Graduate School, Shanghai University of Traditional Chinese Medicine, Shanghai 201203, People's Republic of China; Department of Endocrinology & Rheumatology, Shanghai University of Medicine & Health Sciences Affiliated Zhoupu Hospital, Shanghai 201318, People's Republic of China.
Department of Endocrinology & Rheumatology, Shanghai University of Medicine & Health Sciences Affiliated Zhoupu Hospital, Shanghai 201318, People's Republic of China.
Immunobiology. 2023 Sep;228(5):152726. doi: 10.1016/j.imbio.2023.152726. Epub 2023 Aug 9.

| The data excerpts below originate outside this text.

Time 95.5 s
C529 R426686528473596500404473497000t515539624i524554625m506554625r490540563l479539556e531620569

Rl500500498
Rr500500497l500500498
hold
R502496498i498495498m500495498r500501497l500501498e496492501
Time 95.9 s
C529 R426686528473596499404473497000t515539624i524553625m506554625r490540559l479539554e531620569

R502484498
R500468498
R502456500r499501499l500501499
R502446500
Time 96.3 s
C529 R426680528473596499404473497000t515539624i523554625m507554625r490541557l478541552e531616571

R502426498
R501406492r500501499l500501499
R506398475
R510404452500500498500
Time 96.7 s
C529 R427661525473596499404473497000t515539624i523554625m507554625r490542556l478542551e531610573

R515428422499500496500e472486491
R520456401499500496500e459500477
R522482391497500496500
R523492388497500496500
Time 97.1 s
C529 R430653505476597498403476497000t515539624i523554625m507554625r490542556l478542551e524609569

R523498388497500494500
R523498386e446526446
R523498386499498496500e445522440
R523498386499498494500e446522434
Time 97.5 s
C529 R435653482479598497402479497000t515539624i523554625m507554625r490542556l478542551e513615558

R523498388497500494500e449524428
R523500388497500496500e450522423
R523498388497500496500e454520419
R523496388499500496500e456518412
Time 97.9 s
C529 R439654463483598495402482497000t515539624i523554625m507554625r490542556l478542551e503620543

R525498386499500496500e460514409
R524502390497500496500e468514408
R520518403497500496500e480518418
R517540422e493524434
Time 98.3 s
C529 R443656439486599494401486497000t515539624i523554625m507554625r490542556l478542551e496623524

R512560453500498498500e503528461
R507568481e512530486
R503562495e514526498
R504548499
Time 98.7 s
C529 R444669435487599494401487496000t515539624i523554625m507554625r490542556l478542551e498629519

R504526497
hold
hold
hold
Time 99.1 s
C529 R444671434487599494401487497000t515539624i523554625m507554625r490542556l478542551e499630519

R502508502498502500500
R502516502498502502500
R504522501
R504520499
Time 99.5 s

With the recent advancement in omics and molecular techniques, a wealth of new molecular biomarkers have become available for the diagnosis and classification of primary Sjögren's syndrome (pSS) patients. However, whether these biomarkers are universal is of great interest to us. In this study, we used various methods to obtain shared biomarkers derived from multiple tissue in pSS patients and to explore their relationship with immune microenvironment alterations. First we identified differentially expressed genes (DEGs) between pSS and healthy controls utilizing nine mRNA microarray datasets obtained from the Gene Expression Omnibus (GEO). Then, shared biomarkers were filtered out using robust rank aggregation (RRA), data integration analysis, weighted gene co-expression network analysis (WGCNA), and least absolute selection and shrinkage operator (LASSO) regression; their roles in pSS and association with changes in the immune microenvironment were also analyzed. In addition, these biomarkers were further confirmed with both the testing set and immunohistochemistry (IHC). As a result, ten biomarkers, i.e., EPSTI1, IFI44, IFIT1, IFIT2, IFIT3, MX1, OAS1, PARP9, SAMD9L and TRIM22, were identified. Receiver operating characteristic (ROC) curves showed that the ten genes could discriminate pSS from controls. Gene set enrichment analysis (GSEA) showed that the enrichment of immune-related gene sets was significant in pSS patients with high expression of either biomarker. Furthermore, the association between some immunocytes and these biomarkers was identified. In the two distinct molecular patterns of pSS patients based on the expressions of these biomarkers, the proportions of immunocytes were significantly different. Our study identified shared biomarkers of multi-tissue origin and revealed their relationship with altered immune microenvironment in pSS patients. These markers not only have diagnostic implications but also provide potential immunotherapeutic targets for the clinical treatment of pSS patients.
随着组学和分子技术的最新进展,大量新的分子生物标志物可用于原发性干燥综合征 (pSS) 患者的诊断和分类。然而,这些生物标志物是否具有普遍性是我们非常关注的问题。在这项研究中,我们使用各种方法从 pSS 患者的多种组织中获得共享的生物标志物,并探索它们与免疫微环境改变的关系。首先,我们利用从基因表达综合数据库 (GEO) 获得的九个 mRNA 微阵列数据集,鉴定了 pSS 患者与健康对照之间差异表达的基因 (DEGs)。然后,使用稳健秩聚合 (RRA)、数据集成分析、加权基因共表达网络分析 (WGCNA) 和最小绝对收缩和选择算子 (LASSO) 回归筛选出共享的生物标志物;分析它们在 pSS 中的作用及其与免疫微环境变化的关系。此外,我们还通过测试集和免疫组织化学 (IHC) 进一步验证了这些生物标志物。结果,鉴定出 10 个生物标志物,即 EPSTI1、IFI44、IFIT1、IFIT2、IFIT3、MX1、OAS1、PARP9、SAMD9L 和 TRIM22。受试者工作特征 (ROC) 曲线表明,这 10 个基因可以区分 pSS 患者和对照组。基因集富集分析 (GSEA) 表明,在高表达任何生物标志物的 pSS 患者中,免疫相关基因集的富集是显著的。此外,还确定了一些免疫细胞与这些生物标志物之间的关联。在基于这些生物标志物表达的两种不同的 pSS 患者分子模式中,免疫细胞的比例有显著差异。我们的研究确定了多组织来源的共享生物标志物,并揭示了它们与 pSS 患者免疫微环境改变的关系。这些标志物不仅具有诊断意义,而且为 pSS 患者的临床治疗提供了潜在的免疫治疗靶点。